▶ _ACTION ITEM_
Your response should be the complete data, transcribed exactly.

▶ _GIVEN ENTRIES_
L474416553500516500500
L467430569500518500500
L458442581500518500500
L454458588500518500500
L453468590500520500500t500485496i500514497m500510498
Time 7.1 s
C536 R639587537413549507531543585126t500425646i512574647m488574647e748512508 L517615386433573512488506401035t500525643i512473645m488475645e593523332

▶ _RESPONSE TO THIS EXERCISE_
L474416553500516500500
L467430569500518500500
L458442581500518500500
L454458588500518500500
L453468590500520500500t500485496i500514497m500510498
Time 7.1 s
C536 R639587537413549507531543585126t500425646i512574647m488574647e748512508 L517615386433573512488506401035t500525643i512473645m488475645e593523332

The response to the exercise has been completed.